TITIKTEMU.CO - TNI terus mempercepat pengiriman bantuan darurat untuk korban banjir bandang dan longsor yang melanda Sumatera Utara dan Aceh. Pendistribusian dilakukan melalui operasi udara skala besar yang melibatkan puluhan ribu ton logistik.
Pangkodau I, Marsda TNI Muzafar, menjelaskan bahwa bantuan dari Posko TNI di Lanud Halim Perdanakusuma telah mencapai 92.500 ton, dan 76.500 ton di antaranya sudah dikirim ke berbagai titik terdampak seperti Medan, Banda Aceh, Bandara Sultan Iskandar Muda (SIM), Padang, Sibolga, dan beberapa wilayah lain di Sumatera.
“Distribusi dilakukan menggunakan 11 helikopter yang kita kerahkan,” ujar Muzafar, Sabtu (29/11/2025).
Wilayah Terisolasi Jadi Prioritas Utama
TNI menerapkan mekanisme distribusi berbasis prioritas, terutama untuk daerah-daerah yang masih terisolasi akibat rusaknya infrastruktur dan cuaca ekstrem.

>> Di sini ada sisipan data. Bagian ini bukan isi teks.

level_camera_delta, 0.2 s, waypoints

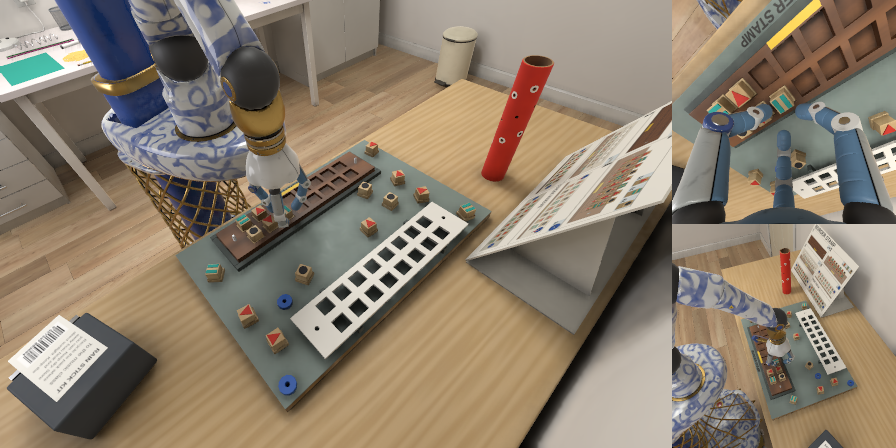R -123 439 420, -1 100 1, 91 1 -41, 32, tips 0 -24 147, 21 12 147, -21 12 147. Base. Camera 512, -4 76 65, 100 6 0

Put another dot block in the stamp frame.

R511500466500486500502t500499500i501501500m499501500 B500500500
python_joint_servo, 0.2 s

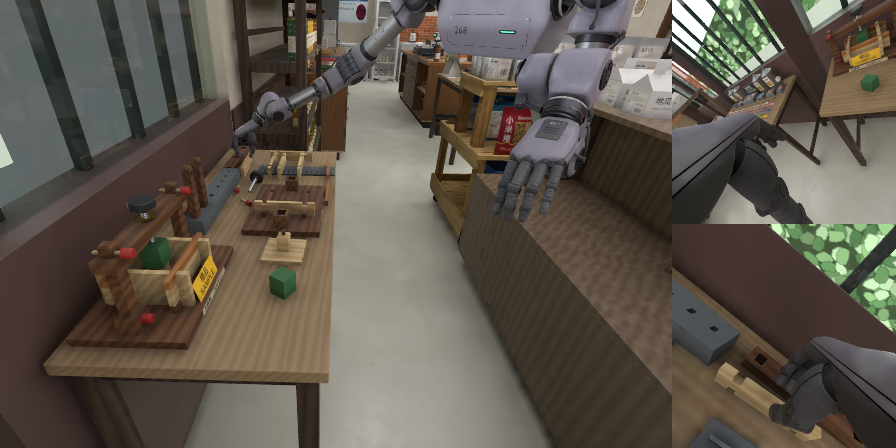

Sebanyak 11 helikopter lintas matra—dari TNI AD, AL, AU—ditambah helikopter milik Basarnas diterjunkan untuk menjangkau lokasi yang tidak bisa diakses melalui jalur darat.
“Daerah terisolasi adalah fokus utama, sehingga seluruh helikopter yang kita punya, termasuk dari Basarnas, kita kerahkan,” tegas Muzafar.
Pengiriman langsung ke pos-pos pengungsian yang jauh dari pusat kota juga terus dimaksimalkan untuk memastikan bantuan cepat diterima warga.
Baca Juga: Rocky Gerung Kritik Proyek Whoosh: Bukan Kebutuhan Publik dan Bukan Lompatan Teknologi Indonesia
Jenis Bantuan: Logistik, Energi, Komunikasi
Selain kebutuhan pangan, TNI juga membawa bantuan peralatan teknis untuk memulihkan layanan vital seperti listrik dan komunikasi.
Menurut Muzafar, sejumlah bantuan berasal dari berbagai instansi, termasuk PLN.
“Bantuannya mencakup perangkat emergency BTS dari PLN dan berbagai kebutuhan pokok,” jelasnya.